Traditionally, wound bed preparation is looked at as the clearance of necrotic and/or sloughy materials from the bed of the wound to product granulation tissue. Whilst this is an understandable approach by the clinician in the belief that until you have removed unhealthy tissue a wound cannot heal, the ways in which this unhealthy material is removed are quite diverse and rely on the subjective assessment of the clinician in determining whether active granulation tissue has been produced in the bed of the wound.

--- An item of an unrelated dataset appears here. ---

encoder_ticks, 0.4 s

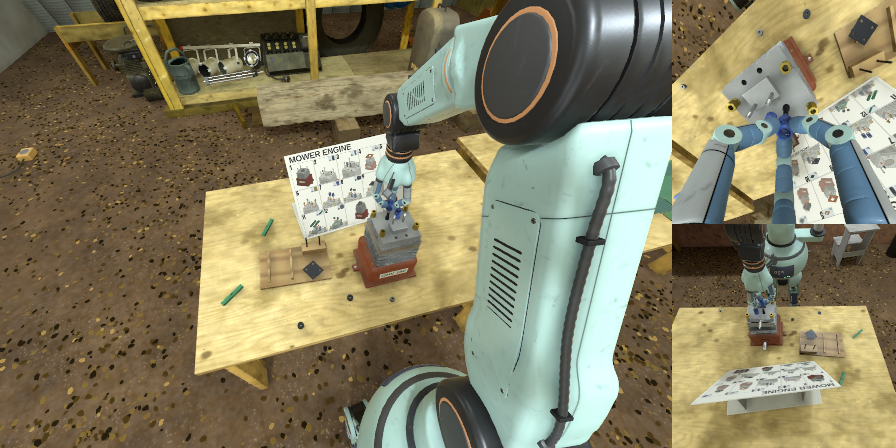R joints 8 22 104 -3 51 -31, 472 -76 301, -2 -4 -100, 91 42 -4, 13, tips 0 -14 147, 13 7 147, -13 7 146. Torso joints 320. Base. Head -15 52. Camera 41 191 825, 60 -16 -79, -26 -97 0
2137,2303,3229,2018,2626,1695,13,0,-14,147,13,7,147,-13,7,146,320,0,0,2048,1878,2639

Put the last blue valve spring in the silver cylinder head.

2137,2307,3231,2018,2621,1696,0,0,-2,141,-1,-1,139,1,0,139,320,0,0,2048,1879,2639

The greatest problem associated with this somewhat crude approach to this aspect of healing is that any clinicians then assume that all that is red on a wound is healthy and all granulation tissue is the same. Experience that we have had in Cardiff has suggested that not all granulation tissue is indicative of a wound progressing towards healing and there is little research data to quantify both the cellular and biochemical aspects of healthy, as opposed to unhealthy, granulation tissue. The need to develop further research in this area is urgent if we are to ensure patients are given optimal care and we are able to produce healing in the most appropriate and timely fashion for an individual patient.

Whilst we need to recognise the need to develop research methodologies to quantify the quality of granulation tissue and the condition of the wound bed, this must be tempered with pragmatic approach to ensuring that we ultimately develop some indicators that are of value to practising clinicians who may not have access to comprehensive research facilities.